Christians go 1 for 4 in ECHR


To follow up on the earlier story of 4 Christians who claimed human rights violations, the Richmond and Twickenham Times reports that only one succeeded.

The four Christians claimed their employers’ actions went against articles nine and 14 of the European Convention on Human Rights, which protected their rights to “freedom of thought, conscience and religion” and prohibited religious discrimination. All but Miss Eweida’s case were unsuccessful.

So, not being allowed to wear a cross on a necklace at work, that’s a human rights violation (if you’re a Christian), but not being allowed to marry isn’t a violation (if you’re gay)? I can’t argue the merits of Ms. Eweida’s case because I don’t know all the details, but at least two of the other three plaintiffs were specifically seeking a court judgment in favor of their desire to discriminate against gays and to refuse to allow them to receive equal treatment. If denying someone the right to wear a necklace is officially a human rights violation, those two should not merely have lost their lawsuit, they should have been found guilty.

Comments

  1. says

    From what I can see it’s a sensible decision.
    The one who won won on grounds that the employer couldn’t show any negative impact of a small necklace on her work or the company.

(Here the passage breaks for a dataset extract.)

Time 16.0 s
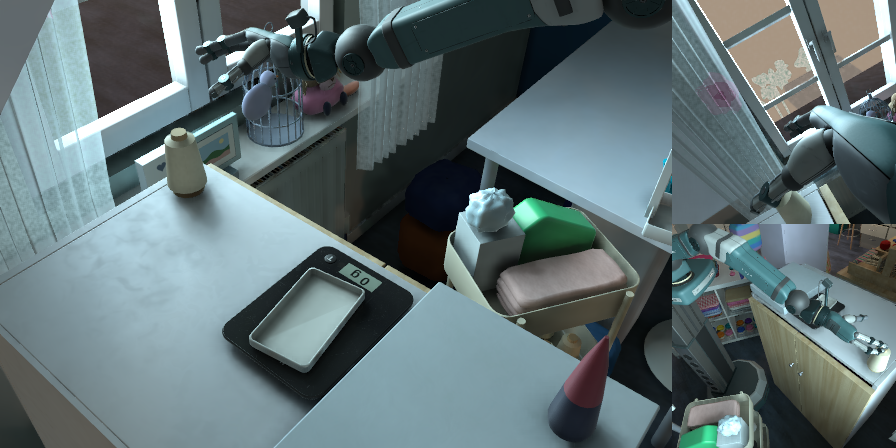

It still means that if they could demonstrate this they would be OK.
    I’m quite happy about courts telling employers that they need a fucking good reason to tell you something like that.
    Maybe it becomes clearer if you don’t think about American work-culture but more about European where we seem to have a fundamentally different approach to jobs, employers, employees and hire and fire and such things.

    • Deacon Duncan says

      Yeah, it’s interesting that, contrary to the narrative “persecuted” Christians would like to promote, the actual ruling wasn’t about religious freedom at all. She could have been wearing a leprechaun pin from a box of Lucky Charms breakfast cereal, and the ruling would have been the same.

  2. mudpuddles says

    @ Giliell

    I agree, it seems to be a very careful ruling on a specific aspect of the version of the British Airways dresscode that was in place when the lady in question worked for BA. After she left BA – and before the case went to the ECHR – the airline reviewed its dresscode and actually amended it to remove ambiguity and be more clear on the rights of staff to wear personal jewellery (which could include religious and almost any other symbols, Star Trek pins, a red “A”, little unicorns etc) as long as it is deemed moderate and does not in any way infringe on the company’s image.
    This was partly in recognition of the fact that Seikh members of staff were already allowed to wear a turban, and Muslim staff could wear a hijab, so the wearing of religious items was not actually prohibited. But it seems that the internal rules on jewellery needed moderation and clarification. In this case, wearing any jewellery other than wedding bands or plain rings (such as a cross on a pendant) was allowed if it was under the uniform; it was only when she started wearing it above the uniform that she seems to have been in trouble. With the change to the dress code, staff can wear specific personal jewellery (be it a cross or other symbol) over their clothing as long as its small, discrete, not in-your-face and does not infringe on the company image.

    In short, the ECHR ruling confirms that the way the woman was treated over her little crucifix when working for BA was inconsistent with the wider BA dresscode and could be seen as an infringement on a person’s religious freedom, that BA’s new dress code is fair, and that if a member of staff wants to wear something that indicates that they believe in fairy stories and worship a non-existent magic dude, they can do so, but discretely.

  3. Itchy Ike says

    For the record, the BA case was decided in favor of the plaintiff because BA actually changed their policy on jewelry before the trial. The court ruled that, since BA had changed its dress code, the prohibition against visible jewelry wasn’t based on objective criteria. The other jewelry case, though, was at a hospital; their dress code prohibited dangling necklaces due to the risk of contamination and transmission. The court ruled for the hospital because, in that case, the dress code was based on objective, unchanging criteria.

    The article I read said that, if BA hadn’t changed their dress code, the court would probably have ruled against the plaintiff in that case as well. Their decision was based on BA’s actions, not the protection of religious expression.